# moebius, poincare model/complex numbers

• May 1st 2008, 10:20 AM
skystar
moebius, poincare model/complex numbers
imagine a semi circle (x-2)+y^2=2 so centre (2,0) and radius 2 for the upper half plane,
call the semi circle p.

I need to give the formula for the reflection across p (hyperbolic reflection) $\displaystyle R_p$

i then have points S=4+3i for example where i need to find $\displaystyle R_p(S)$ i can make stabby attempts but half the other questions depend on getting the correct formula for $\displaystyle R_p$.

thanks,,v desperate.
• May 1st 2008, 10:24 AM
icemanfan
Quote:

Originally Posted by skystar
imagine a semi circle (x-2)+y^2=2 so centre (2,0) and radius 2 for the upper half plane,
call the semi circle p.

I need to give the formula for the reflection across p (hyperbolic reflection) $\displaystyle R_p$

i then have points S=4+3i for example where i need to find $\displaystyle R_p(S)$ i can make stabby attempts but half the other questions depend on getting the correct formula for $\displaystyle R_p$.

thanks,,v desperate.

The semi-circle would be $\displaystyle (x-2)^2 + y^2 = 4$ if it had a radius of 2. What is the definition of the hyperbolic reflection $\displaystyle R_p$?
• May 1st 2008, 11:47 AM
ThePerfectHacker
A hyperbolic reflection in the Poincare Half-Plane is an inversion.
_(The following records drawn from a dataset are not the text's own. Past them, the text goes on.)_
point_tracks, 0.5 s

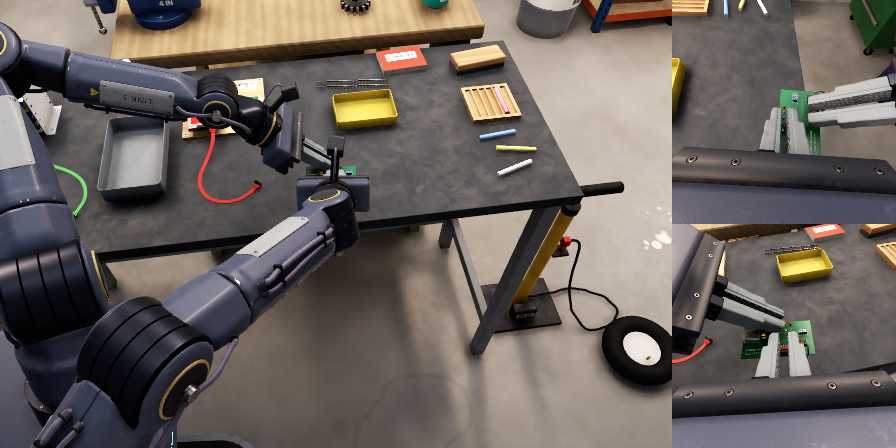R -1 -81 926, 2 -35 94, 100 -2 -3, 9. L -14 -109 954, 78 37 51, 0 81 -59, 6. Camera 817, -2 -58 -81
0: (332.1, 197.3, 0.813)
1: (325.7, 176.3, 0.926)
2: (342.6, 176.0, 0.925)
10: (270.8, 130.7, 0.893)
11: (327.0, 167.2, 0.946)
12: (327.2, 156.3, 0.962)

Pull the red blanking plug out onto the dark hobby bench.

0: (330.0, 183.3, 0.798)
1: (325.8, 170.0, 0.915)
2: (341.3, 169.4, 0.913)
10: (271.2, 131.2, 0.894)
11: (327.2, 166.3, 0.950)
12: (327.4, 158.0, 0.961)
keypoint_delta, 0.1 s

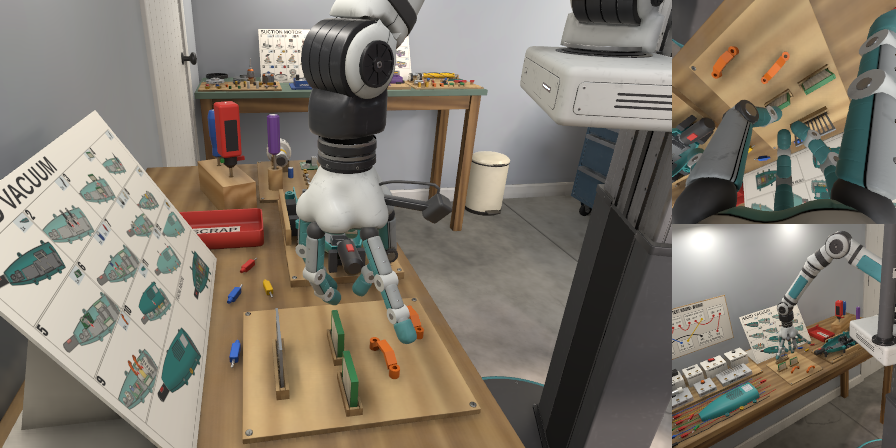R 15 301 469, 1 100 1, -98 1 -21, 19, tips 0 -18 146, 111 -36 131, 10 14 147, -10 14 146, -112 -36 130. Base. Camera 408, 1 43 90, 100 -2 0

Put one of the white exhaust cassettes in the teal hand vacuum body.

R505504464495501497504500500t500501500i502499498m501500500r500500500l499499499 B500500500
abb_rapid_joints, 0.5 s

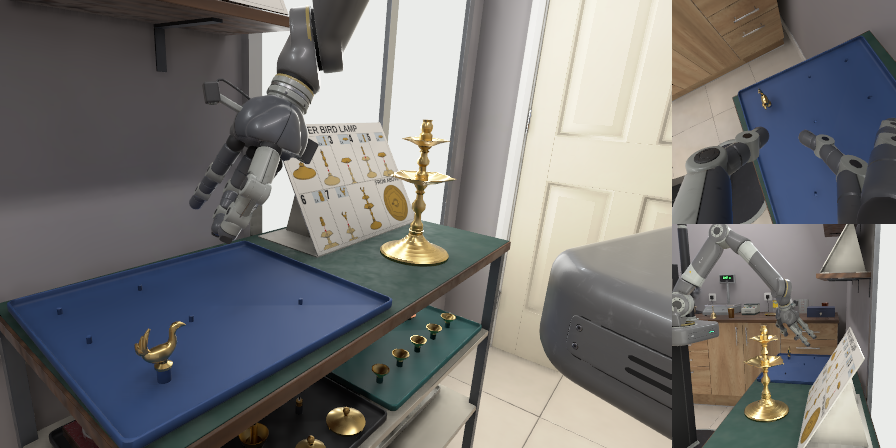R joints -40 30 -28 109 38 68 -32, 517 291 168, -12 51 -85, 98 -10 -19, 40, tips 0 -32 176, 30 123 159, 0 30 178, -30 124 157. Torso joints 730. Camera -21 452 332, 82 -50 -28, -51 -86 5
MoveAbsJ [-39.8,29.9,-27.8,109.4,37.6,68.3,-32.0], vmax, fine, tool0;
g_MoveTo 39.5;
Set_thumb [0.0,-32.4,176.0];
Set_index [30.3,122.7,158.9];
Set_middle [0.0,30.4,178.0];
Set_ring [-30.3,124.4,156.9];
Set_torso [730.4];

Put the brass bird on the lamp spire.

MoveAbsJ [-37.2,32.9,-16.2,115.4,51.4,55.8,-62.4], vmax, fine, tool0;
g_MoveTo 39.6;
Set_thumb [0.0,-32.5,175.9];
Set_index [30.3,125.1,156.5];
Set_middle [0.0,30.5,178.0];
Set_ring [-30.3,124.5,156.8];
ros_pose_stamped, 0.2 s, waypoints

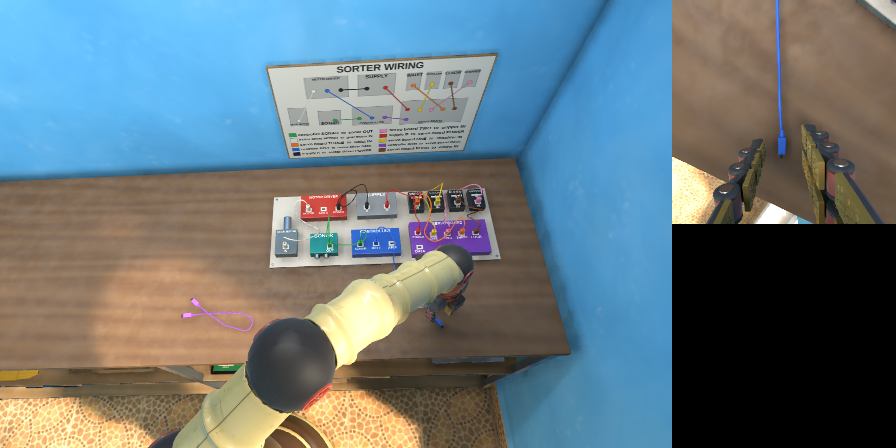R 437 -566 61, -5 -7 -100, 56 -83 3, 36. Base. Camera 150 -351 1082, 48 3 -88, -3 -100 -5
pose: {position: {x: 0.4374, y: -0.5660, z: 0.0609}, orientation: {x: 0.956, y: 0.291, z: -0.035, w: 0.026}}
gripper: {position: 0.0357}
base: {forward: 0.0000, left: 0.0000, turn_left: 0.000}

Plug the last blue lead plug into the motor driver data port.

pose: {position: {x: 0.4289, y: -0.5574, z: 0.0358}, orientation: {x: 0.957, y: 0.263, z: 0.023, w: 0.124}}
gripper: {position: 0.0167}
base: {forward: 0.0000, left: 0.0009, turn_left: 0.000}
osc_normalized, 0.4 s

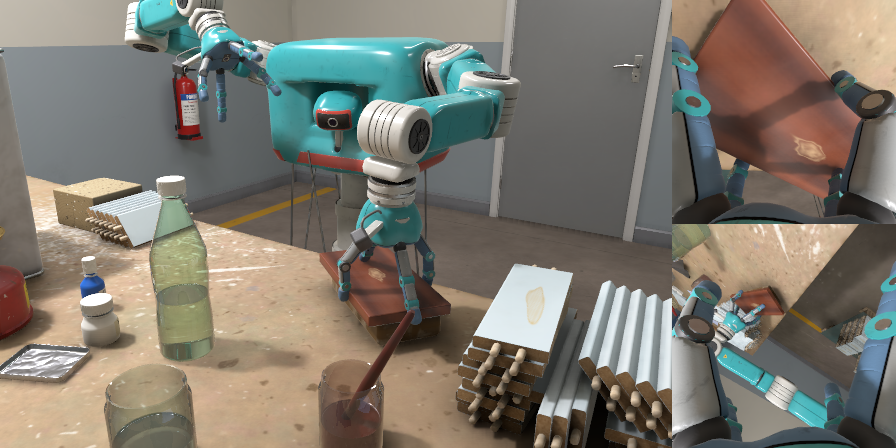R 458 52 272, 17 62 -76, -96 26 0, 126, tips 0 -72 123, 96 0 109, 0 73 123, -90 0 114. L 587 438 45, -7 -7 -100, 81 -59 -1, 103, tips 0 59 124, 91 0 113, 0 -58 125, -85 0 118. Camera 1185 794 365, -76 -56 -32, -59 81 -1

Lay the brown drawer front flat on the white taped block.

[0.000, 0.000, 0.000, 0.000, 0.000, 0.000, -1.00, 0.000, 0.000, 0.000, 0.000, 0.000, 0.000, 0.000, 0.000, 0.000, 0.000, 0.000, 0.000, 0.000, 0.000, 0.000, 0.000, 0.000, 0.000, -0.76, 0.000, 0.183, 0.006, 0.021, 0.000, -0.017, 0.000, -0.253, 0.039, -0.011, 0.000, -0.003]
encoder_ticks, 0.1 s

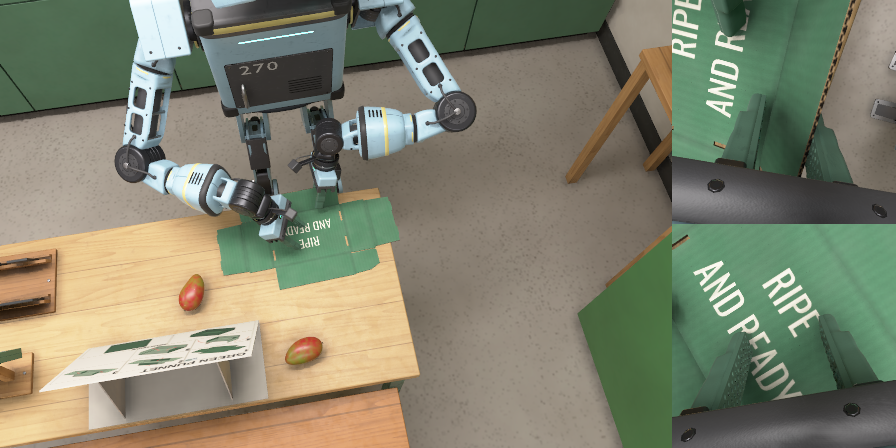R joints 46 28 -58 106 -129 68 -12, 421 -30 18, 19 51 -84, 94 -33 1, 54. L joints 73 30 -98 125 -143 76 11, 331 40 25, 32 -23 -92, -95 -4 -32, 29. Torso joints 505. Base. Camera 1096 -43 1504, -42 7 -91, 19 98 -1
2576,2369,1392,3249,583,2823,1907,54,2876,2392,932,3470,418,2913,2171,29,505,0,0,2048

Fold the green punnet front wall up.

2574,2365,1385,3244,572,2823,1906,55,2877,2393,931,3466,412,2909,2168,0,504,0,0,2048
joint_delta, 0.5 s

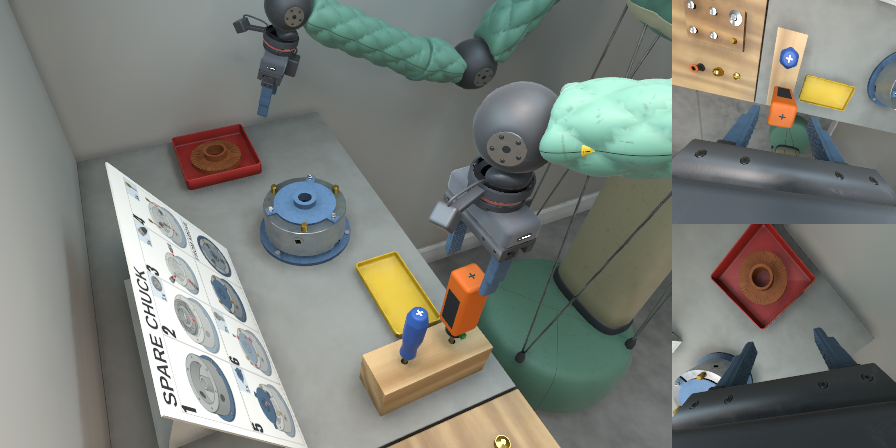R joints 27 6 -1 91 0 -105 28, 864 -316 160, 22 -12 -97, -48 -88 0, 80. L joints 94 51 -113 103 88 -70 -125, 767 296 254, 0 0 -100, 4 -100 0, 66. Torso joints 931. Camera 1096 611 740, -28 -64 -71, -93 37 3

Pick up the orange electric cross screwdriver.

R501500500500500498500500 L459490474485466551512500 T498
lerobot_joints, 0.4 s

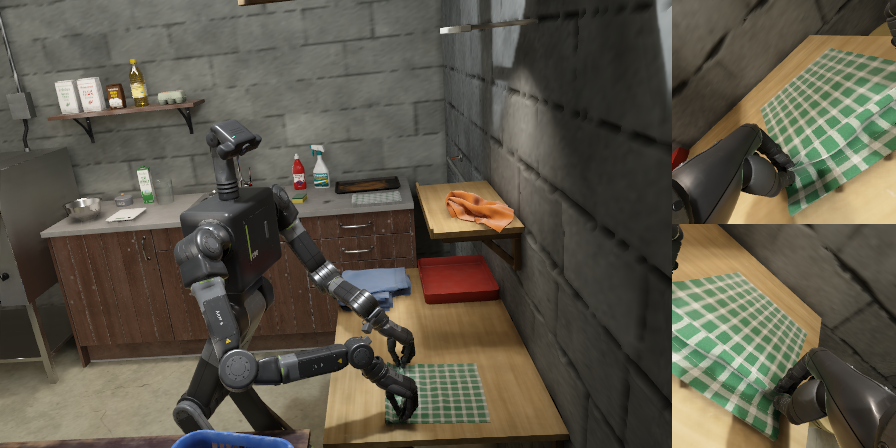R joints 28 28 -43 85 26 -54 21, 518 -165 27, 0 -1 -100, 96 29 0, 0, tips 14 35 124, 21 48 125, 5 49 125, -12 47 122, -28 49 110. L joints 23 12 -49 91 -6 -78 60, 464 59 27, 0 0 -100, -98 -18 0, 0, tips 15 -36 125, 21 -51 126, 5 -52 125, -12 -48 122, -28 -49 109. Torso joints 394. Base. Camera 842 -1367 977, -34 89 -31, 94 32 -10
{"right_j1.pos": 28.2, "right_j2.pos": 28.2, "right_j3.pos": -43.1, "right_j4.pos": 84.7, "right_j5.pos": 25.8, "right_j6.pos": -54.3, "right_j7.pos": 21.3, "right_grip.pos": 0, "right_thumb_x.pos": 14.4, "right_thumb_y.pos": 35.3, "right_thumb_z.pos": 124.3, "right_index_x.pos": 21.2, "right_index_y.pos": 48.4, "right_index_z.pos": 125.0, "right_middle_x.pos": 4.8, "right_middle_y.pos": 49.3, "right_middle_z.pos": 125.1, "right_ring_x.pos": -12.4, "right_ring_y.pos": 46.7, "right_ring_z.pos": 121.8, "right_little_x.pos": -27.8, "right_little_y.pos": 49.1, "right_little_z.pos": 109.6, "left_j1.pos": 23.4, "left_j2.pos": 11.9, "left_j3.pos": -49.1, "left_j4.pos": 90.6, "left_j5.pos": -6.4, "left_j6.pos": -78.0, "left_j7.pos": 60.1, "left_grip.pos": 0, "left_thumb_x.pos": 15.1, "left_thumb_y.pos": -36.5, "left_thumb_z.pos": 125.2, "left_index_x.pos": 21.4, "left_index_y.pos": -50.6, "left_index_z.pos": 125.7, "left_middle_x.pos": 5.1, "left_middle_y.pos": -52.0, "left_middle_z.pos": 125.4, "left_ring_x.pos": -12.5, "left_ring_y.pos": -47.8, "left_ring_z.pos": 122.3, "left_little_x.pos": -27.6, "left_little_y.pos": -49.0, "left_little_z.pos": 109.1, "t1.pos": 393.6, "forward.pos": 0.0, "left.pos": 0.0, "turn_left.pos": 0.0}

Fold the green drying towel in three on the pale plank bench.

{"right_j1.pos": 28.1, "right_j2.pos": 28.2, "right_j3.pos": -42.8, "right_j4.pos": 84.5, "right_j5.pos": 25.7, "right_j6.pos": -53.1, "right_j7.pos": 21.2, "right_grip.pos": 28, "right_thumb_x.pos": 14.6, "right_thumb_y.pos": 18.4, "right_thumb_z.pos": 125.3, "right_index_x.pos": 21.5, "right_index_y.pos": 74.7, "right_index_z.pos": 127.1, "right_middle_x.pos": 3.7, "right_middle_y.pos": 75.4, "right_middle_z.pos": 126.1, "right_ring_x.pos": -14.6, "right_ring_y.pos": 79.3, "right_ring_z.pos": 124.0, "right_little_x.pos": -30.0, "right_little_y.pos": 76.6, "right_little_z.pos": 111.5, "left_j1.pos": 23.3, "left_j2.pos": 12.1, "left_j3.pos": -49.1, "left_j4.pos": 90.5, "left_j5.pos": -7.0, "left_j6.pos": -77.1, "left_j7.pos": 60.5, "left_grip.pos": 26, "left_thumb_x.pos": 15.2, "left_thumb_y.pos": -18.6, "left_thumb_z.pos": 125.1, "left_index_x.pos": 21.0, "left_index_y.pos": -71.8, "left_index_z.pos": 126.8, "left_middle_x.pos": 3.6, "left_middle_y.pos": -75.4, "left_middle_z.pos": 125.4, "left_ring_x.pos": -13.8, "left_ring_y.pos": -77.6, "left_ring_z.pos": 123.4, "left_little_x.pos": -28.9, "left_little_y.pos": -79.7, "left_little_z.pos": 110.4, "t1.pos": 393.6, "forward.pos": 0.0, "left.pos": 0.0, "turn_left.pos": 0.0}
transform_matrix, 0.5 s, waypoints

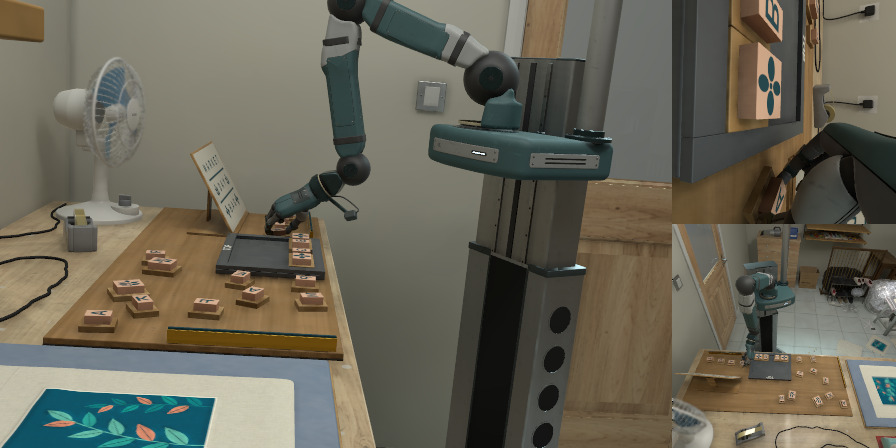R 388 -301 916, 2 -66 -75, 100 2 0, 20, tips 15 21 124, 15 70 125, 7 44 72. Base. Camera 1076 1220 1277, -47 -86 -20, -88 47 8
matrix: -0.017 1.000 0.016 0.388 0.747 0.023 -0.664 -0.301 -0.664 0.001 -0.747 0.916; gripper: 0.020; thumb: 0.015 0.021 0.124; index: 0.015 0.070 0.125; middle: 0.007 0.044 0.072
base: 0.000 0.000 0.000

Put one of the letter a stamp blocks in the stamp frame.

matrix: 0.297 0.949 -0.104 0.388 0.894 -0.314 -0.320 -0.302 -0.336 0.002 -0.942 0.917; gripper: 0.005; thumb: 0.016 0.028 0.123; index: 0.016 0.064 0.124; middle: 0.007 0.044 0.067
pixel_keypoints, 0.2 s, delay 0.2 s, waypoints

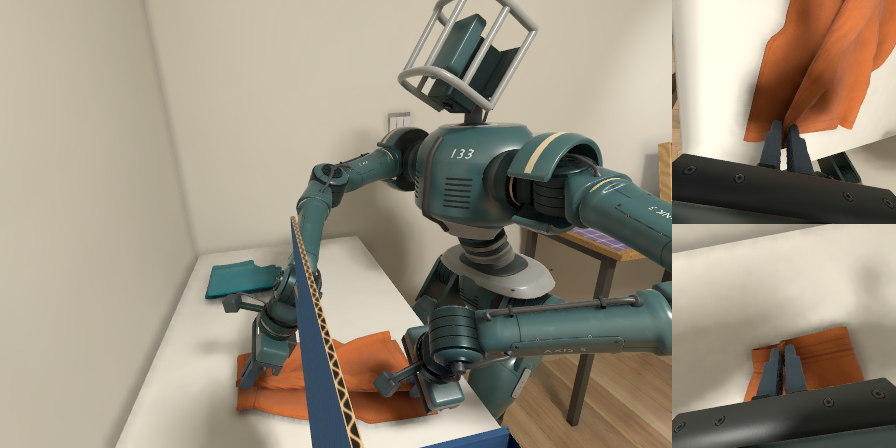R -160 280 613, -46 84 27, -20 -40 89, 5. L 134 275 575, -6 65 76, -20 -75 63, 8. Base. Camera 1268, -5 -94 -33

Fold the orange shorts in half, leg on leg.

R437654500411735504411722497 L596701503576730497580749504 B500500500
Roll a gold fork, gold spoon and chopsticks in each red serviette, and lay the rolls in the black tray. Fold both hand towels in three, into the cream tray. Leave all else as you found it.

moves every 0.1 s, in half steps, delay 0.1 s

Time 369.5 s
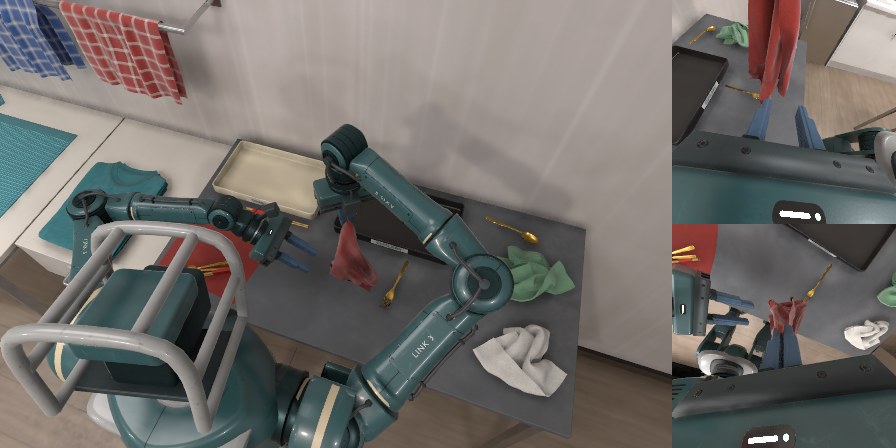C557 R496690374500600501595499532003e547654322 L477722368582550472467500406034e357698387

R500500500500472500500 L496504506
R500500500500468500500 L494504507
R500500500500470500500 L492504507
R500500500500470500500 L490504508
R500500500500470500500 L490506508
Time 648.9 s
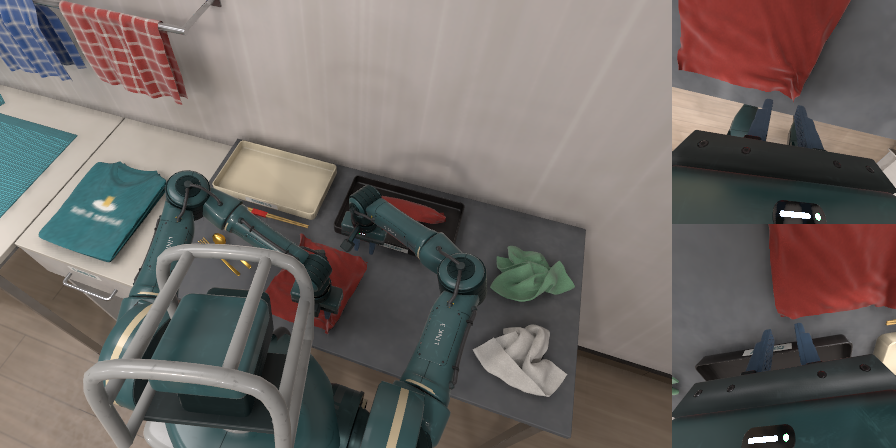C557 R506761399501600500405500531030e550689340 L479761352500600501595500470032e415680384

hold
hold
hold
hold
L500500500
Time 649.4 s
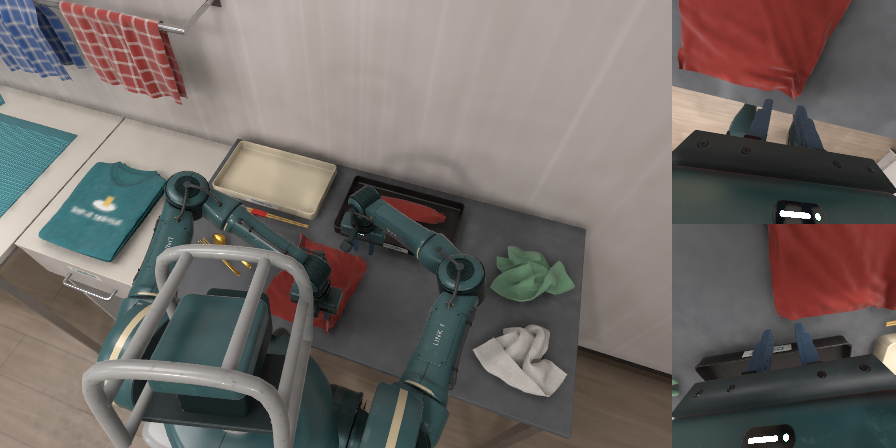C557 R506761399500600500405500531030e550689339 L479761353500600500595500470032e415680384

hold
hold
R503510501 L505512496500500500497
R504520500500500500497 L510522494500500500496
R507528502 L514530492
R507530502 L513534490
If we choose to think of the upper half plane as the complex plane then inversions are actually Mobius transformations.
• May 2nd 2008, 06:52 AM
skystar
sorry excuse my lame example
a hyperbolic function R as a function of z is $\displaystyle R_m(z)$
and is given by $\displaystyle \frac{k\*\bar{z} + r^2 - k^2}{\bar{z} - k}$ as a general result.k is constant, r is radius
if i sub in 2 for both k and r then i can reduce it easily but this is not $\displaystyle R_m$